穷寇莫追,梁王最终决定先行打扫京中残局,只派遣了小队人马追赶,大军留在城内,等待皇兄回京。

是以,半月之后,桓羡快马加鞭赶回建康之时,京中已然平定下来,又恢复了往日的秩序。

谢璟的那八万北府军就驻扎在京郊禁军营地,为禁军所看管。待天子回銮,更是肉袒负荆,入玉烛殿请罪:

“臣谢璟,身为北府兵主,不能看管好兵符,致使奸人有机可乘,此罪一也。”

“其次,身为一州长官,不能约束自己的部众,以致部下为奸人所蒙骗,以勤王之名行叛逆之事,而京中百姓罹难者甚广。此罪二也。”

“臣罪该万死,请陛下责罚!”

他额头触地,伏叩有声,清瘦的背影在大殿投进的深蓝天光里拉出长长的影子。虽然再恨眼前的这个人,这一刻,却也为自己险些酿成的大难而发自内心的懊悔。

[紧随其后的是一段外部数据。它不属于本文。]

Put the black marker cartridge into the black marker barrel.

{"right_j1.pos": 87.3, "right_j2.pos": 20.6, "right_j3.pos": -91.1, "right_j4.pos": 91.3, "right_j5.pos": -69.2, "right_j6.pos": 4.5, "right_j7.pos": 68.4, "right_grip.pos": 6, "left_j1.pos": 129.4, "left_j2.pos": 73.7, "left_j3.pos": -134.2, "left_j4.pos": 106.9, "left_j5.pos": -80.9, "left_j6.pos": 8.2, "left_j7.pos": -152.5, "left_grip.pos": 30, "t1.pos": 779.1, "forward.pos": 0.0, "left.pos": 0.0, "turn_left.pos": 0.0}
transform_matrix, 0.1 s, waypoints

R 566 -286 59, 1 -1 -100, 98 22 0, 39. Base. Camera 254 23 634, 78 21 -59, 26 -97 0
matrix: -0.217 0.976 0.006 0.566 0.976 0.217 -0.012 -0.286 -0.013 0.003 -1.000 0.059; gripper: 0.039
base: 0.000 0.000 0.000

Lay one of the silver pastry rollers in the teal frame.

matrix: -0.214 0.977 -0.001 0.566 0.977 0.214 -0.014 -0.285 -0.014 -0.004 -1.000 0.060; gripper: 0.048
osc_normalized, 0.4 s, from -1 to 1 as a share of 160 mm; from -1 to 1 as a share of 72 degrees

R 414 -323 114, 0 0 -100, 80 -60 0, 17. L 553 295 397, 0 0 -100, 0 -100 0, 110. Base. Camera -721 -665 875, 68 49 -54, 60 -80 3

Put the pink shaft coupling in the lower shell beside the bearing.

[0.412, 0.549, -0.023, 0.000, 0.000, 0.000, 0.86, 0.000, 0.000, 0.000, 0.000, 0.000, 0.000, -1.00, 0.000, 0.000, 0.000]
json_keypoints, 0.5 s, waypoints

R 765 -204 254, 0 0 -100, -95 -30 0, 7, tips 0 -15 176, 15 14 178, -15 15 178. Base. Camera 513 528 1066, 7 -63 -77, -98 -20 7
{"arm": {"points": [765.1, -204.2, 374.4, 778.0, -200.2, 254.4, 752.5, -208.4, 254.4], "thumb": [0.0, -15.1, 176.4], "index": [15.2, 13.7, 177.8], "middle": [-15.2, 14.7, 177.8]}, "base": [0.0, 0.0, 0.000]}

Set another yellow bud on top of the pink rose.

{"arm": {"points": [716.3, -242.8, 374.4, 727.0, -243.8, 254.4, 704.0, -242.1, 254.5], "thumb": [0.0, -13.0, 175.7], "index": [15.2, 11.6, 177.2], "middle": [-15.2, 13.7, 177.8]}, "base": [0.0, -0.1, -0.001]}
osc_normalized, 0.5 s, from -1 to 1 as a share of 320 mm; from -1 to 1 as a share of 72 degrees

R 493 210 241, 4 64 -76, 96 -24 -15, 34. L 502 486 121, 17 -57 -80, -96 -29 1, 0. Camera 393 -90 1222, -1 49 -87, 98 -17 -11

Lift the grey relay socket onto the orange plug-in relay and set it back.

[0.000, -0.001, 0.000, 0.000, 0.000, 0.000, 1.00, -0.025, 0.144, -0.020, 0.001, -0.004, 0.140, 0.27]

差一点,曾祖父留给他的北府军,国之柱石,就将被打上叛贼的烙印。

差一点,陈郡谢氏的百年清誉,就要因他一时的疏忽,万劫不复。

桓羡立在空荡荡的大殿里,看着眼前跪着的青年臣子,少年时的侍读,心情复杂。

因了某些事,他从来都不喜欢眼前的这个青年,但不可否认的是,谢璟已做了他所能做到的一切,尽可能地将这场祸乱带来的灾难降到了最低。

他无法怪罪。

鎏金盘龙的殿柱后仍传来女子压抑的轻泣声,知道她想见他,他有些恼怒,面上却是春风般和煦:

“朕知你忠心,你已尽力做到了最好,不必过多自责。”

他说着,倒示意薛稚从大柱后出来:“现在,你且看看,这一位是谁?”

第 90 章(修)

幽暗的殿柱后忽地响起一声急促而喜悦的“谢郎”, 谢璟循声望去。

是那个生生世世也不敢相忘的人,像一只扑火的飞蛾,就那么奋不顾身地朝他跑来, 如同经年以前她在漫天风雨里跳入他怀中, 可这一次, 却只在他跟前便停下,她放缓脚步走过来,眼泪已在眼眶中打转。

殿外的天光打进来,照在她秀美的脸上, 愈照得冰肌玉骨有如透明一般,不似凡尘中人, 倒似碧落九天的神女。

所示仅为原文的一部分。